Theorem 13.7.3 (Schauder).label Let $E, F$ be normed vector spaces over $K \in \RC$ with $F$ being complete and $T \in L(E; F)$, then $T$ is compact if and only if $T^{*} \in L(F^{*}; E^{*})$ is compact.
Proof. ($\Rightarrow$): Let $\cf \subset F^{*}$ be bounded, then $\cf$ is equicontinuous and hence relatively compact in the weak* topology by the Banach-Alaoglu Theorem. Since $F$ is complete, $\ol{T(B_E(0, 1))}$ is compact.
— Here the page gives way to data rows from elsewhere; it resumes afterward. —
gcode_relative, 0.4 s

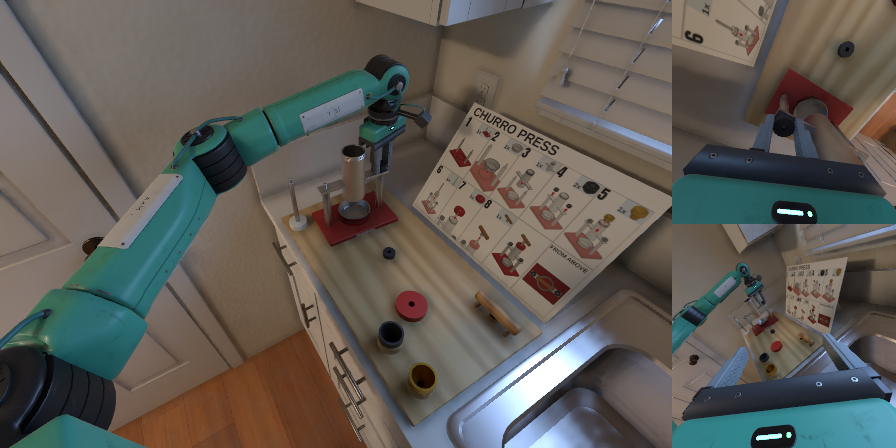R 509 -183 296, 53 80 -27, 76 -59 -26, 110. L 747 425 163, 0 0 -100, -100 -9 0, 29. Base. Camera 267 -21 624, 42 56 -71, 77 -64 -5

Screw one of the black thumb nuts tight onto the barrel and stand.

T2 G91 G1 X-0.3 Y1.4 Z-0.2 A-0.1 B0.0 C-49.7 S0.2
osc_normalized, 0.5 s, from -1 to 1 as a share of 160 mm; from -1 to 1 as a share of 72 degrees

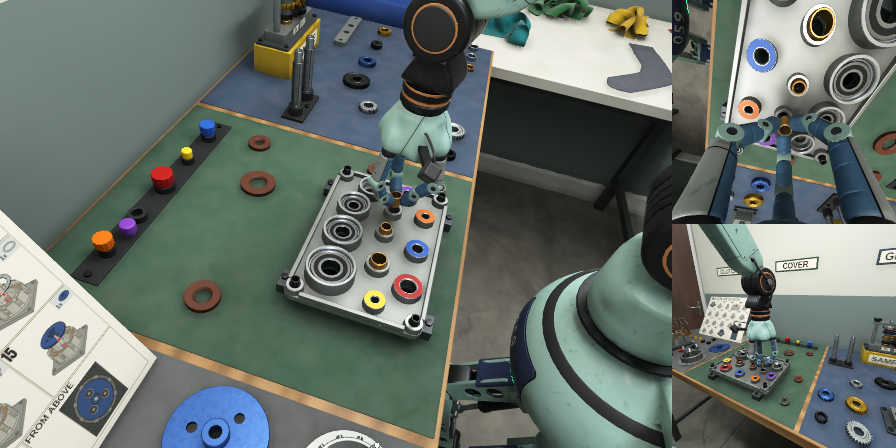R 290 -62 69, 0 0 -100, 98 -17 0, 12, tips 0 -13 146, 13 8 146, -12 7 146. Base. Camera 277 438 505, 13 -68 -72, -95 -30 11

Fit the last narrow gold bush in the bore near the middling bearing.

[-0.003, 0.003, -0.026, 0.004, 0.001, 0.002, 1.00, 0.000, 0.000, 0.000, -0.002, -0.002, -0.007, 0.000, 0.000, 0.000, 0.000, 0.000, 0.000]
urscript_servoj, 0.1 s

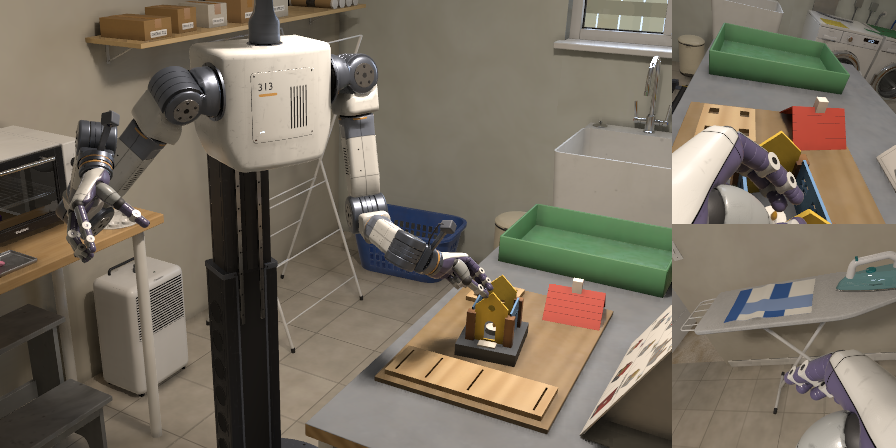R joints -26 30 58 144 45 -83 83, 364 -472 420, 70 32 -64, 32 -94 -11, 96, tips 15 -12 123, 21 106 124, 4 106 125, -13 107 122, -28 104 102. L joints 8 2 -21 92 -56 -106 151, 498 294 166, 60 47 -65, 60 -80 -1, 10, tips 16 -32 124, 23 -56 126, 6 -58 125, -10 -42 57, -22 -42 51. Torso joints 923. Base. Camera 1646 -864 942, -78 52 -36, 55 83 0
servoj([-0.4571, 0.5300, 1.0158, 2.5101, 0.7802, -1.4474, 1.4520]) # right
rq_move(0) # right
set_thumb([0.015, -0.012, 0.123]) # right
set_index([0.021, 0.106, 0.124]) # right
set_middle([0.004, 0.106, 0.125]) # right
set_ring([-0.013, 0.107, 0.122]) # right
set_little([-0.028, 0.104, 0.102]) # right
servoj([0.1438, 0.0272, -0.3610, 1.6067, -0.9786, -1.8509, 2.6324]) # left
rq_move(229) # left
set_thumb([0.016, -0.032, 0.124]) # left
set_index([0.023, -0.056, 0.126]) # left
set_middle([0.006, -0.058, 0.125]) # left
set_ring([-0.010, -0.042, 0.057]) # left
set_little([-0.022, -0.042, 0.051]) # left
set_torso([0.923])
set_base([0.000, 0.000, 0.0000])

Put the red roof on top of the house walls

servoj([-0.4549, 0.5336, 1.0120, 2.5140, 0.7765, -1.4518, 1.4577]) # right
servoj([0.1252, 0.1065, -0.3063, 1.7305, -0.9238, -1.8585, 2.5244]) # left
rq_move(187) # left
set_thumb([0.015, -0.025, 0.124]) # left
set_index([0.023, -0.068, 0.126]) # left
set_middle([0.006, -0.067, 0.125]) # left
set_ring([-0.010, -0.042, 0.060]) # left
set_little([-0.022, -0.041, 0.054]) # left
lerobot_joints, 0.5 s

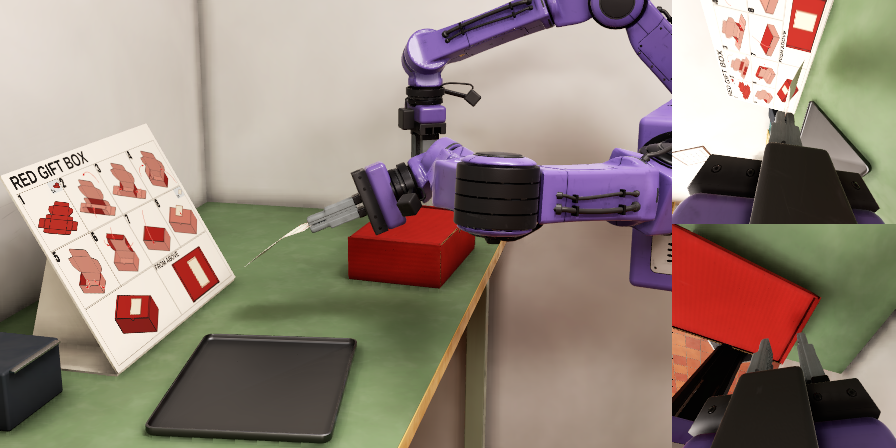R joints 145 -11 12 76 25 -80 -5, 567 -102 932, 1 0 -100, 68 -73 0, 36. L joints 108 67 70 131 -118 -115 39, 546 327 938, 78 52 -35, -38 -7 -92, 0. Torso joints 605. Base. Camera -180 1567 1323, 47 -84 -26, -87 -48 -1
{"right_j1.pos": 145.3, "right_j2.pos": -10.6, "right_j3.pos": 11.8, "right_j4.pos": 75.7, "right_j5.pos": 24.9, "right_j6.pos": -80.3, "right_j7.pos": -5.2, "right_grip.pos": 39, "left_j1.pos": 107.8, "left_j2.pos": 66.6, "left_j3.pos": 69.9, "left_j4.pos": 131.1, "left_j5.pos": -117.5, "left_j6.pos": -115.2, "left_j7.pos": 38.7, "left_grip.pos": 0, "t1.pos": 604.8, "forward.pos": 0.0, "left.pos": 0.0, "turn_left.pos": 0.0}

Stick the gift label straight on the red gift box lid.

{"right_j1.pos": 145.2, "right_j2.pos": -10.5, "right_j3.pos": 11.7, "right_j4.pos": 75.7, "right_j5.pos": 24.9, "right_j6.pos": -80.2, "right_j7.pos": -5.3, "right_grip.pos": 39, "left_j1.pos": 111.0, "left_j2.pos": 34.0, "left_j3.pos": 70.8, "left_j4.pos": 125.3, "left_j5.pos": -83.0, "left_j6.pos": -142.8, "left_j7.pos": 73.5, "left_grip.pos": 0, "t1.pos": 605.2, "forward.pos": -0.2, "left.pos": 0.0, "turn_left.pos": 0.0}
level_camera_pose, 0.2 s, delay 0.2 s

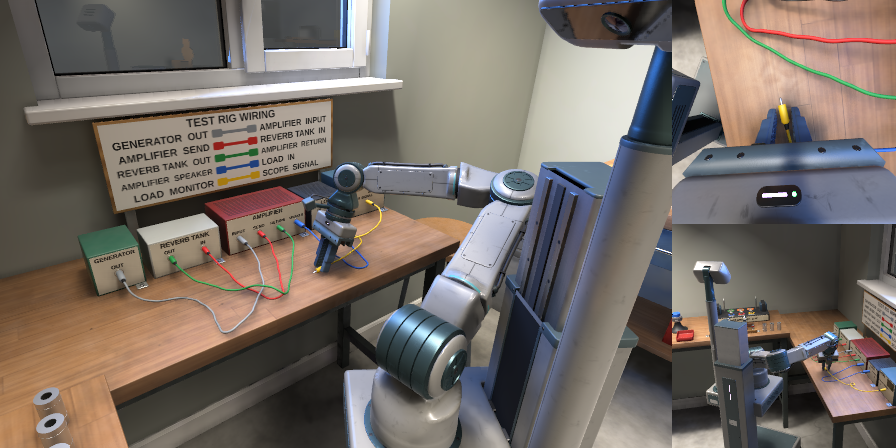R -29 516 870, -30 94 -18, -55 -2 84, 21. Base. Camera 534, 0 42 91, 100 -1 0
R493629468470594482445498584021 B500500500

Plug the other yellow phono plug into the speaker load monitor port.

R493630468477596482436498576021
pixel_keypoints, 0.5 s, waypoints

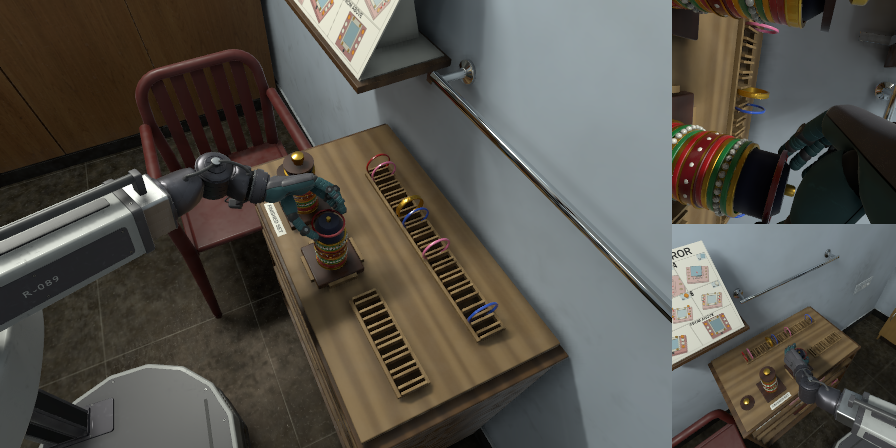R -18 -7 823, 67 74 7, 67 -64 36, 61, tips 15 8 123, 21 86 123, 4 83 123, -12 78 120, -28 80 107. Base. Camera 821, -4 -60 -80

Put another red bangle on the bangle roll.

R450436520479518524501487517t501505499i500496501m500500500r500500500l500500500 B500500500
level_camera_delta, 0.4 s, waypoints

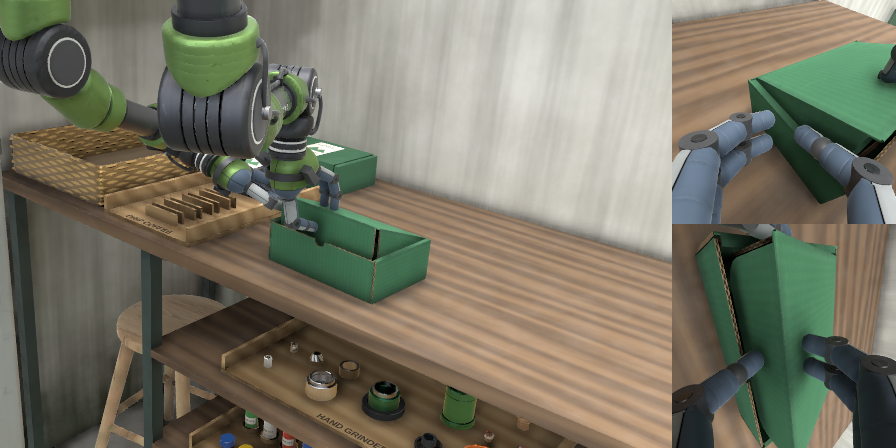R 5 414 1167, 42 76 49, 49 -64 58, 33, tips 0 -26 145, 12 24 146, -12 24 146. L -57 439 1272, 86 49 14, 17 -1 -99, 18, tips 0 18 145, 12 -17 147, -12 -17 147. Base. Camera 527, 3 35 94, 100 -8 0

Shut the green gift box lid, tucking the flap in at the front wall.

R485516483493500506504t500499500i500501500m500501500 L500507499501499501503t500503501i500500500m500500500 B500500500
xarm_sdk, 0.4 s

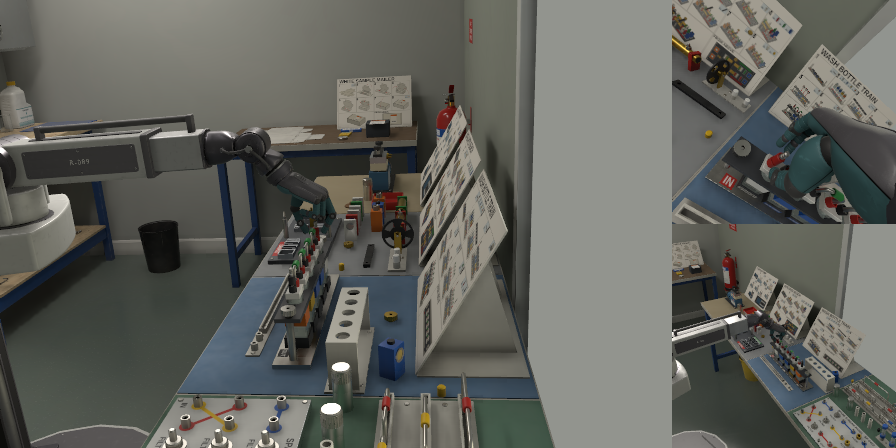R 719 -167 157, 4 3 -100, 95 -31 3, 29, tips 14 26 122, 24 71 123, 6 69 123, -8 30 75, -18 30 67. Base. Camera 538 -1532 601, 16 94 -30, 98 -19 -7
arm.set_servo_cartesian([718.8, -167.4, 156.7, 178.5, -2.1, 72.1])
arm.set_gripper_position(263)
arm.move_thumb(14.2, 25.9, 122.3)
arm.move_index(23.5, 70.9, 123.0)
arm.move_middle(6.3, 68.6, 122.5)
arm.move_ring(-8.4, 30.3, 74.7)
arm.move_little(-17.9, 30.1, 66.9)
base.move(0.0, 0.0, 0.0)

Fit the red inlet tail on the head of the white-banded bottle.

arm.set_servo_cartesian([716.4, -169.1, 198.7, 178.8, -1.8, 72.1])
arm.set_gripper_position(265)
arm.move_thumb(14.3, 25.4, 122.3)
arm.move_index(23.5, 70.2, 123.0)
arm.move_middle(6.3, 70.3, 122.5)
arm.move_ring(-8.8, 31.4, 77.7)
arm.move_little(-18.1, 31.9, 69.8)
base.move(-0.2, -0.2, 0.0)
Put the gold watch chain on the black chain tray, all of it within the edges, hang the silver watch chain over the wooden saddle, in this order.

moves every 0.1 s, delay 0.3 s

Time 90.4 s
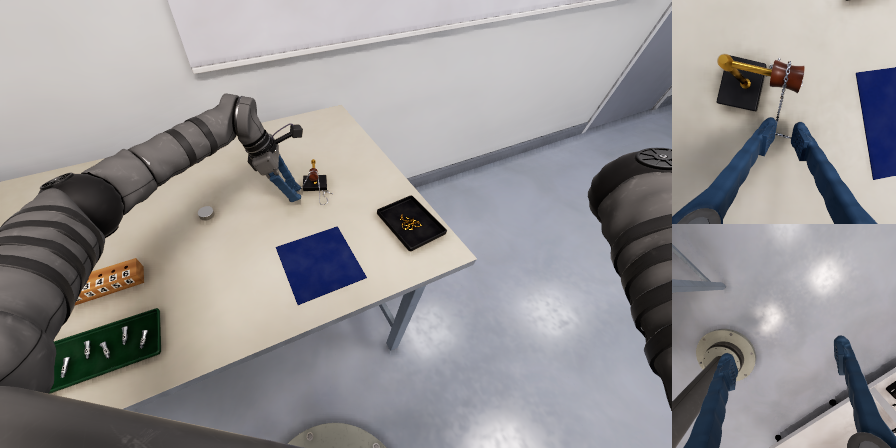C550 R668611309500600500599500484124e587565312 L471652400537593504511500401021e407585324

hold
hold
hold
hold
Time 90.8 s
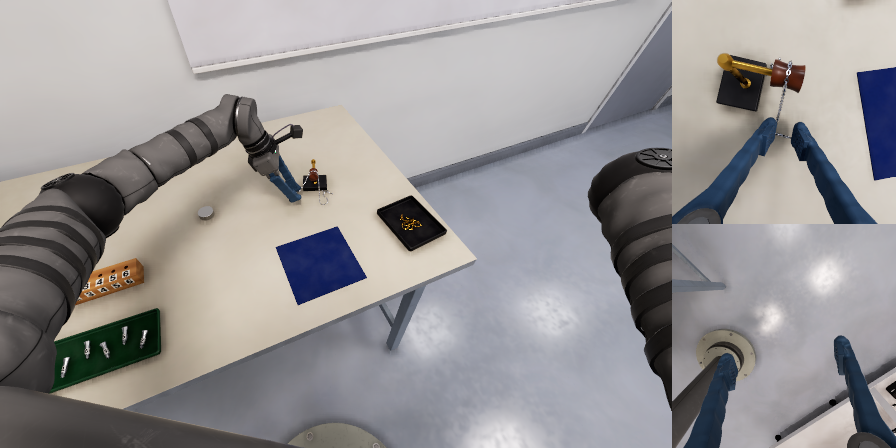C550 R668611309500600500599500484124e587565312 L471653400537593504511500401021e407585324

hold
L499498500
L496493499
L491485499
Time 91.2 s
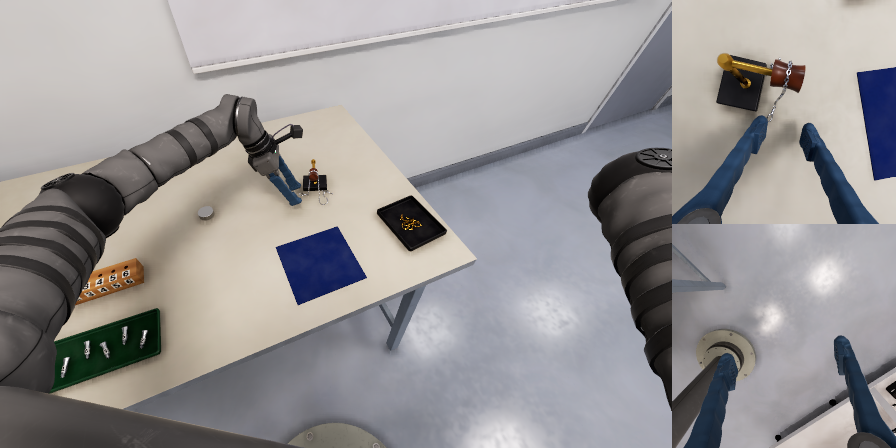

By the Arzelà-Ascoli Theorem, $\cf$ is relatively compact with respect to the topology of uniform convergence on $\ol{T(B_E(0, 1))}$. Thus $T^{*}(\cf) = \bracsn{\phi \circ T|\phi \in \cf}$ is relatively compact with respect to the topology of uniform convergence on $B_{E}(0, 1)$. In other words, $T^{*}(\cf)$ is relatively compact in $E^{*}$, and $T^{*}$ is a compact operator.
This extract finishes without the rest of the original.